Recipe by The Flying Chef
Here is a dish that is elegant tastes great and guests would think it must have taken you hours to prepare, when in reality it is very simple and hardly any effort, with the end result tasting great.
- olive oil
- 800 g beef, eye fillet (kept as a whole not cut into individual steaks)
Red Currant Sauce
- 30 g butter
- 1 onion, finely chopped
- 3 garlic cloves, crushed
- 200 g sliced mushrooms
- 1⁄2 cup dry red wine
- 2 teaspoons green peppercorns
- 1⁄2 teaspoon beef stock powder (I use quite a dense stock so adjust for what you use and personal taste)

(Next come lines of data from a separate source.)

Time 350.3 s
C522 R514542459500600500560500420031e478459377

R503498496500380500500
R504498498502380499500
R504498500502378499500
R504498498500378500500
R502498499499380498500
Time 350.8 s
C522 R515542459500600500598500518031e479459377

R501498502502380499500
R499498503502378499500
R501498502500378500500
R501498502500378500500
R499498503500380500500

- 2 1⁄2 tablespoons red currant jelly
- 1 1⁄2 tablespoons port wine
- 25 g butter, extra
Directions See How It's Made
- Tie beef several times, at different intervals with kitchen string so it maintains shape during cooking.

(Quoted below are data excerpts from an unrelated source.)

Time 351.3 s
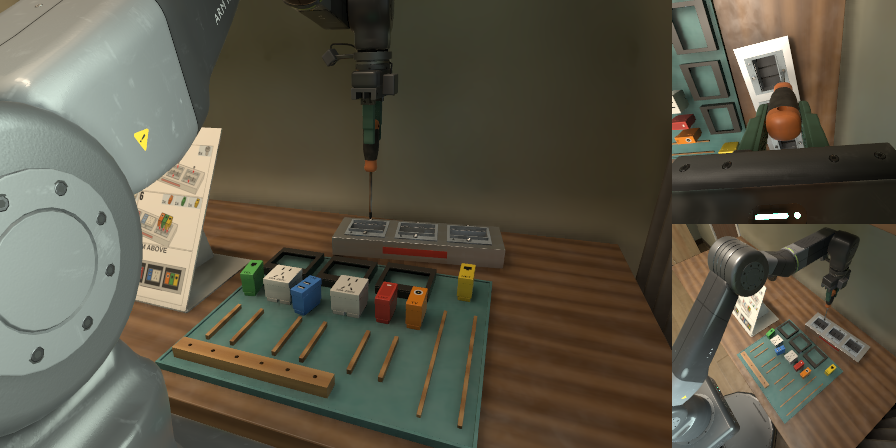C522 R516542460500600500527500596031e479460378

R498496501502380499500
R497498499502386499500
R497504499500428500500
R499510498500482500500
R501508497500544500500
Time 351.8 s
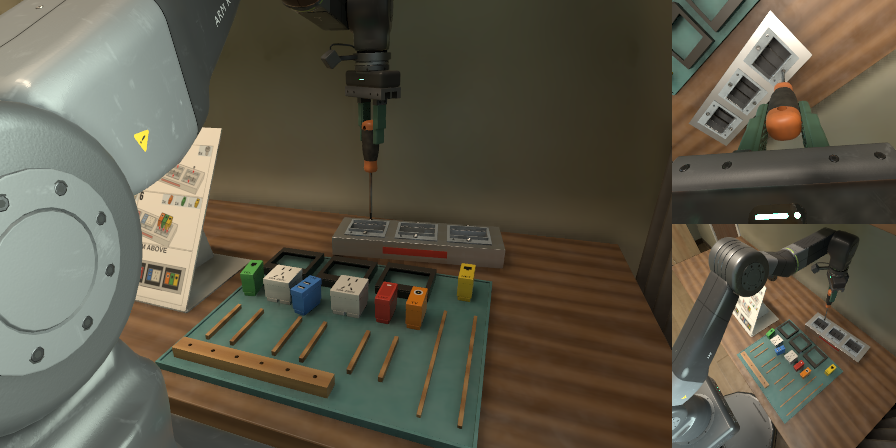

- Heat oil in a pan add beef, cook over medium high heat until well browned all over.
- Remove and transfer to oven dish, bake uncovered in moderately hot oven (190-200°C approx) for 20 minutes for medium rare or until desired doneness.
- Red Currant Sauce.
- Heat butter in pan add onion and garlic, cook a couple of minutes, add mushrooms and cook until onions and mushrooms are soft.
- Add peppercorns and wine, simmer uncovered, 2-3 minutes.
- Add jelly, stock powder and port stir until jelly has dissolved, simmer for a further 4 Min's or until mixture has thickened slightly.
- Whisk in extra butter over a low heat.
- I serve mine with parsnip mash in pastry shells with salad and berry dressing.